Так изо дня в день и из ночи в ночь происходило в нем некое «перерождение» (как потом полагал он) всех прошлых понятий и намерений. Он без устали проверял свои мысли и подмечал, что они как бы незаметно ширились, менялись и каждая новая мысль поправляла уже поставленную ранее точку. Душевно одинокий, каким он считал себя, он всматривался во все обстоятельства, приведшие его к каторжным казармам, и строжайше, до неумолимости, судил себя и все затеи прежних лет — до последних мелочей. Человек еще мал, очень мал, мнилось порой ему, острожная стена сильней его. Иной раз ему даже казалось: не надо ли было сразу признать всю свою малость и не дерзать переступать через порог? Но нет, — эта унизительная мысль и сейчас никак не уживалась в нем. И не было конца его несходившимся расчетам, — он опускал усталые руки, выжидая свою судьбу, примиряясь со всей своей неразличимой будущностью.
Так это всегдашнее думанье, как и в Петербурге, вполне сейчас владело им, и, обновляясь все иными надеждами, он не разрешил до конца ни одного вопроса.

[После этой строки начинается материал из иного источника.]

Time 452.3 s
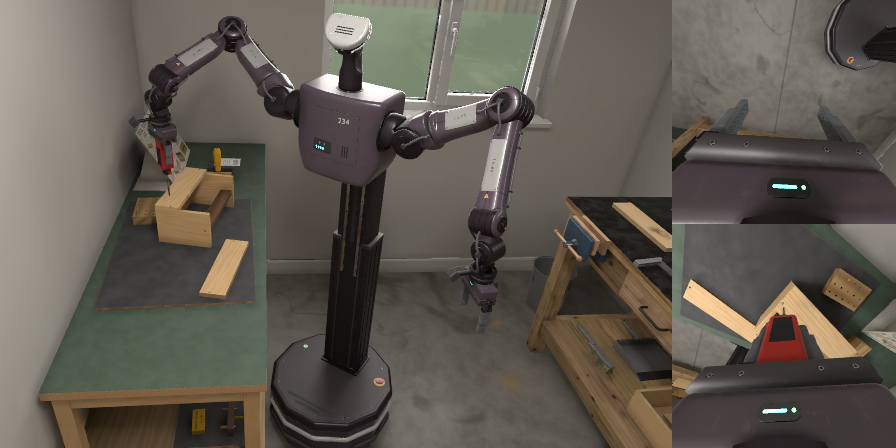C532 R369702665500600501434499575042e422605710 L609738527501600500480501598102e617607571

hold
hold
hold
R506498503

Крепость стояла как мертвый дом. Все в ней было обречено: люди, мысли, желания и малейшие мечты. То есть мечты про себя допускались во всякое свободное время, когда изнурение и судороги в коленях сменялись тихим одиночеством и всеобщим молчанием, в котором бывал всегда затаен великий гнев и притупленная месть, но мечты вслух, а тем более в действии обрывались большей частью холодным и голодным карцером, а в иные разы даже и изрядной порцией розог. Омский острог без пощады забивал, мертвил ум и волю. А Федор Михайлович вот уже четыре года от зари до зари ходил по кругу его заведенных порядков… Нестерпимая тягота! Не ведающая никаких остановок тревога ума! Расскажи о них червяку — и тот призадумается… Федор Михайлович не потерял своей торопливости, уж это никак (было бы куда спешить), но он отступал назад перед острожной математикой. Она закидывала его новыми и новыми формулами, ломала его и вот… повергла. Да, дважды два — четыре, и только и не больше, и ты должен уже это признать и так исчислить свою жизнь, чтобы никак у тебя не вышло пяти… Так он старался рассудить и смирить свои чувства.
Дни в мертвом доме текли — хмурые, холодные и обездоленные. Они похожи были один на другой, как два ковша воды, взятых из Иртыша. Их набралось уже много. В уме Федора Михайловича запечатлелась целая новая — каторжная — эпоха, и он, ссыльный распространитель письма Белинского, сейчас одиноким и примиренным умом оглядывался назад и ждал свое новое поприще — поприще человека, шагающего без кандалов.